For some table X, if the query planner sees that it is going to need to do N searches (binary look-ups) against X and N is larger than the number of rows in X, and if the query planner has some reason to believe that many of those searches will end with "not found", then it goes to to the trouble of computing the Bloom filter. Computing the Bloom filter involves doing an initial scan of the entire X table, so there is a significant set-up cost. Hence, the query planner wants to ensure that there will be some overall benefit before incurring that cost. If the query planner messes that decision up, there could be a slowdown.

Bloom filters are also deployed whenever an automatic index is created, in as much as the incremental cost of computing the Bloom filter is minimal. (The use of an "automatic index" is what most other RDBMSes would call a "hash join".)

I haven't yet run across a case where the query planner adds a Bloom filter which ends up slowing things down. But that doesn't mean no such case exists.

(5) By ddevienne on 2022-01-14 13:55:26 in reply to 4 [link] [source]

Thanks! Very interesting Richard.

(6) By ddevienne on 2022-01-14 14:15:10 in reply to 4 [link] [source]

Bloom filters are also deployed whenever an automatic index is created

Does that mean they could also be useful on regular indexes? In an opt-in manner?

(7) By Richard Hipp (drh) on 2022-01-14 14:26:20 in reply to 6 [link] [source]

Probably not, because the overhead of computing the Bloom filter would overwhelm any performance advantage gained in using it.

(9) By anonymous on 2022-01-14 14:45:45 in reply to 6 [link] [source]

CREATE TABLE t2(x,y); CREATE TABLE t1(x,y); CREATE INDEX i2 on t2(x); insert into t1(x,y) select value, hex(randomblob(8)) from generate_series(1,10000); insert into t2(x,y) select value, hex(randomblob(8)) from generate_series(1,100); analyze;

explain query plan select * from t1,t2 where t1.x = t2.x and t2.y like ?;

QUERY PLAN |--SCAN t1 |--BLOOM FILTER ON t2 (x=?) `--SEARCH t2 USING INDEX i2 (x=?)

(8) By AlexJ (CompuRoot) on 2022-01-14 14:41:51 in reply to 4 [link] [source]

I haven't yet run across a case where the query planner adds a Bloom filter which ends up slowing things down. But that doesn't mean no such case exists.

I read sometime ago ( I believe on cloudflare blog) that if Bloom filter doesn't fit in L3 CPU cache then it became slow due to overhead to accessing "slow" RAM randomly.

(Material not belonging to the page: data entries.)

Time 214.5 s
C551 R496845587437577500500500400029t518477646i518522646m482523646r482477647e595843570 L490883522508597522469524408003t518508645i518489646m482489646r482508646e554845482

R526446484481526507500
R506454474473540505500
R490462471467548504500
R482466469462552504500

P.S. Found link: https://blog.cloudflare.com/when-bloom-filters-dont-bloom/

(11) By Anton Azanov (AAzanov) on 2022-01-16 07:51:37 in reply to 4 [link] [source]

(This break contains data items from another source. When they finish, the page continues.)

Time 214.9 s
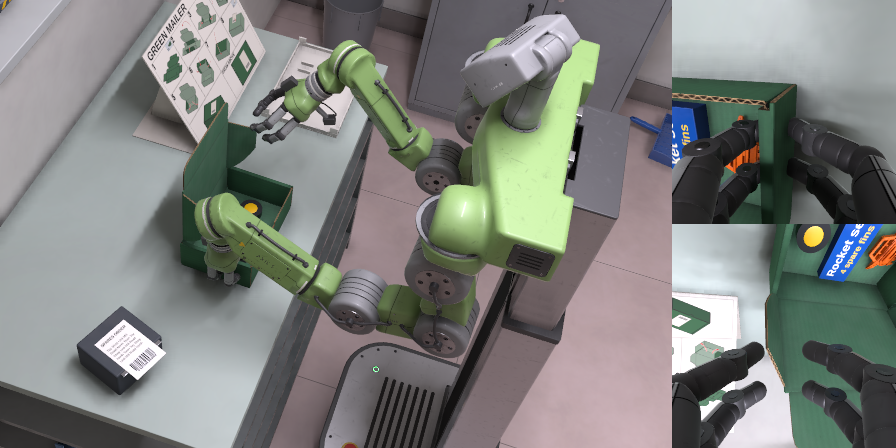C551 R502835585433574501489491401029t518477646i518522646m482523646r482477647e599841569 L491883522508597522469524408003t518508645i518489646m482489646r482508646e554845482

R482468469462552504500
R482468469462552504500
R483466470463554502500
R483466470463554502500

I have just such a case, but I have a rather large query, it first selects from virtual tables, and then left joins the sqlite table merged 9 times with different join options. The bloom filter is calculated for the tables that have passed through 7 times. As a result, the speed drops from 22ms to 250ms.

The query text is not very important, I can't reproduce this behavior without my virtual tables, and when the query is simplified, the bloom filter is turned off and the execution speed returns to normal.

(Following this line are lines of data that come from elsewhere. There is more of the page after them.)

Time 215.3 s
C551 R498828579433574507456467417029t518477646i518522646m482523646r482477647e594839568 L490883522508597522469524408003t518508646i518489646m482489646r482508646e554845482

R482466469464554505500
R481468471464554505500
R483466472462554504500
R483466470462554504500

The question is the following: will it be possible to disable the bloom filter, similar to disabling the use of an index using "+".
Perhaps "*" or "++" or using a pragma?

(12.1) By giszmo on 2022-07-10 22:36:39 edited from 12.0 in reply to 4 [link] [source]

Deleted

(10) By anonymous on 2022-01-14 17:35:38 in reply to 2 [source]

Thanks!

I will give it a try.

Eric